Casagrande, who died in 2017, strongly advocated for increasing the representation of women in the Department of Cell and Developmental Biology and was instrumental in bringing key female faculty on board. The Vanderbilt Brain Institute holds an annual Vivien Casagrande Lecture in Systems Neuroscience in her memory.
Michael Fant
Fant graduated from MIT in 1973 with an S.B. in biology followed by an M.D./ Ph.D. from Vanderbilt in 1980. He was Vanderbilt’s first Black M.D./Ph.D. and first Black Ph.D. in a biomedical science department (biochemistry). During this time, he worked to improve the enrollment and support structure for minority students at the medical school.
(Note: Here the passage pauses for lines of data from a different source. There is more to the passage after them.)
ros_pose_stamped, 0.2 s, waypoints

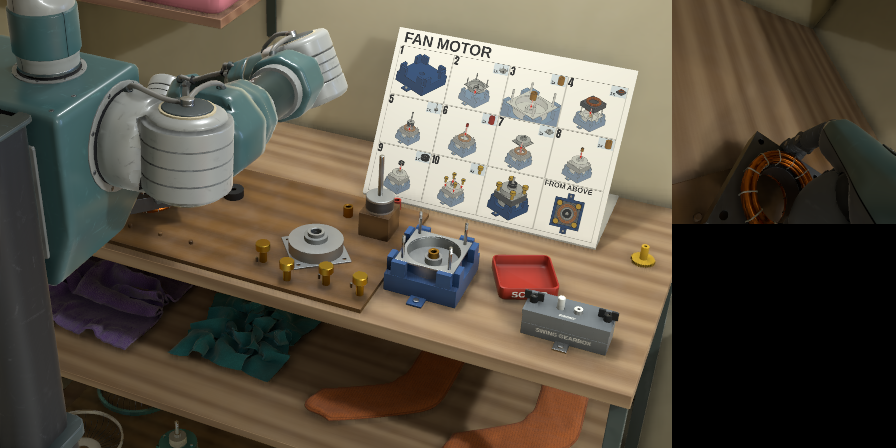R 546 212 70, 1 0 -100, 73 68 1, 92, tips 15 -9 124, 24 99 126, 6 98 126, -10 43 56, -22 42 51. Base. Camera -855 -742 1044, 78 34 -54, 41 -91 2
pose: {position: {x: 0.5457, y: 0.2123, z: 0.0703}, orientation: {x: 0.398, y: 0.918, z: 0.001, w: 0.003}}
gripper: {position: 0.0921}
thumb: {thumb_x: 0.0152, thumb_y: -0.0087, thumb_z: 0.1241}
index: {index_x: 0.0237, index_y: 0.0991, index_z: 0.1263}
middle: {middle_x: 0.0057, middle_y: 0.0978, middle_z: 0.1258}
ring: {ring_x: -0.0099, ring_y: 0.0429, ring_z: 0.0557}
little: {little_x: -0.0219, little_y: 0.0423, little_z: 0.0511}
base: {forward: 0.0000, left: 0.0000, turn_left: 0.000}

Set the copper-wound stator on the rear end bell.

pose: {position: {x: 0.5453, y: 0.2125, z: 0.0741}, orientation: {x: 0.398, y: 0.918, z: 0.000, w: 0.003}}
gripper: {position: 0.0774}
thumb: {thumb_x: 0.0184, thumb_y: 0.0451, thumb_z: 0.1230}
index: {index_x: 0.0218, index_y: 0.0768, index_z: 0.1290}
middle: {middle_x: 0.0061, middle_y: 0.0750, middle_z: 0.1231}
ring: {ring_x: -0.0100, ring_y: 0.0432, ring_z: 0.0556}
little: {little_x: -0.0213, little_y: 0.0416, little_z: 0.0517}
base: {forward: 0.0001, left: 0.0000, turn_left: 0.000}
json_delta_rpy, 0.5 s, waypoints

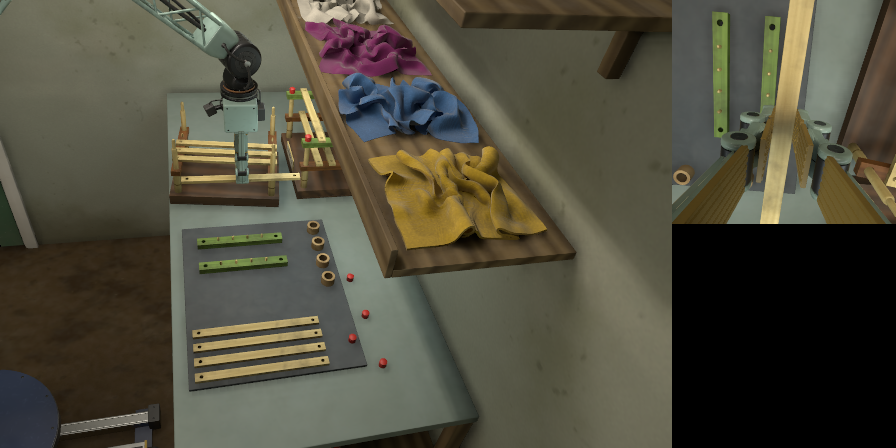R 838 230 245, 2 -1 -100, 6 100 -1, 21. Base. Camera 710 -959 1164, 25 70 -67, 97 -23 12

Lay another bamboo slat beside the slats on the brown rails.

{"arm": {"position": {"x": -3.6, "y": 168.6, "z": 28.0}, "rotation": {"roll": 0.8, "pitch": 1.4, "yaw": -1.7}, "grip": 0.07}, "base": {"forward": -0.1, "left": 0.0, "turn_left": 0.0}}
After graduating, Fant specialized in clinical neonatology and conducted basic research on placental growth regulation. Fant retired in 2019 as professor emeritus at the University of South Florida-Morsani College of Medicine.
Lee Limbird
Limbird joined the Department of Pharmacology in 1979. By 1991 she was the first female chair of the department and of Basic Sciences. Under her guidance, the department became one of the top pharmacology departments in the country based on funding, graduate training, and research publication impact. She retired from Vanderbilt after 25 years to pursue her passion for mentoring minoritized scientists, first at Meharry Medical College and now at Fisk University.
She and her trainees have been recognized for their discoveries of how a type of cell receptor for adrenaline in the nervous system controls blood pressure, sedation, pain suppression, and sensitivity to opioid drug action, a prelude to the strategic design of new therapeutic interventions.
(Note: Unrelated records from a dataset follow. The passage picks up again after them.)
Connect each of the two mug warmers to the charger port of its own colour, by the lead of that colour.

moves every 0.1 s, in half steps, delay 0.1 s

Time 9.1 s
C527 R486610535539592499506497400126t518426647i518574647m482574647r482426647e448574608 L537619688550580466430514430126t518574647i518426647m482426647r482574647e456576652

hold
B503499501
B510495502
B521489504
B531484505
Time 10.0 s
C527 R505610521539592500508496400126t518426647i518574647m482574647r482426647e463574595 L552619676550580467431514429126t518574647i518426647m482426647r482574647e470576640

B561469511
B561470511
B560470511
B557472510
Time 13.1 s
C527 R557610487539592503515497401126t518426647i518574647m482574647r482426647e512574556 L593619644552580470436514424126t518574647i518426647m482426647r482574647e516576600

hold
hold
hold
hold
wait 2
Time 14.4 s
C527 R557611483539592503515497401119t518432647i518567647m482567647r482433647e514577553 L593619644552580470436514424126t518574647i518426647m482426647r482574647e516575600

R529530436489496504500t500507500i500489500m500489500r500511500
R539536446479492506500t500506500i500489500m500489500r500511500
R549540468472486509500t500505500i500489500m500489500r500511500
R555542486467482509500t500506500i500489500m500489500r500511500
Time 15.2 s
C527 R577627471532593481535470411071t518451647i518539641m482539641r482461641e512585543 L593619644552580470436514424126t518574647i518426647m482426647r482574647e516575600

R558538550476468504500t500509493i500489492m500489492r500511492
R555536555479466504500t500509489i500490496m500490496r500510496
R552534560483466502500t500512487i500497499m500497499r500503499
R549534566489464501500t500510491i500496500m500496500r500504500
Antentor Othrell Hinton Jr.
Hinton’s lab uses 3D electron microscopy to reveal mitochondrial structural roles in diabetes and cardiovascular disease. In addition to being a renowned mitochondrial researcher, Hinton is also a national leader in diversity, equity, inclusion, mentoring, and career development in the biomedical sciences. The second Black faculty member in Basic Sciences, he has guided more than 85 mentees directly and shadow-mentored more than 500. He has championed inclusion through more than 160 speeches, STEM Tea podcast episodes, mentions and features in articles in popular news outlets such as Forbes and CBS News, and articles in leading journals such as Nature and Cell.
Jennifer Pietenpol
Pietenpol was in the first graduate class of the cell biology department (now cell and developmental biology), earning her Ph.D. in 1990. She returned to Vanderbilt to the Department of Biochemistry in 1994, achieving the rank of full professor in 2002.
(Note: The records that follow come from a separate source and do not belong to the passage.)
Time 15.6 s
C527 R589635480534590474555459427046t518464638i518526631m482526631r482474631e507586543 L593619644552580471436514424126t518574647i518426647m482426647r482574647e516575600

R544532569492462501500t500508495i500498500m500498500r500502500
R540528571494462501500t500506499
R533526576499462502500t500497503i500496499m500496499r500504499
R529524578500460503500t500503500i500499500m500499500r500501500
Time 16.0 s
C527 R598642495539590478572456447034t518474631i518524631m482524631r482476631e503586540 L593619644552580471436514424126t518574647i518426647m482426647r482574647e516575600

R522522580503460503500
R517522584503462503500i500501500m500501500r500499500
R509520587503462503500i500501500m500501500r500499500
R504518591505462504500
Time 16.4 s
Throughout her career, she has been appointed to top researcher and administrator roles, including director of the Vanderbilt-Ingram Cancer Center, member of the National Cancer Advisory Board, a chief scientific advisor for the nonprofit breast cancer organization Susan G. Komen, and chief scientific and strategy officer at the Vanderbilt University Medical Center.
Her primary research interests include triple-negative breast cancer and the p53 gene. During her tenure at Vanderbilt, she has trained more than 60 scientists and students, including more than 25 early-career faculty members.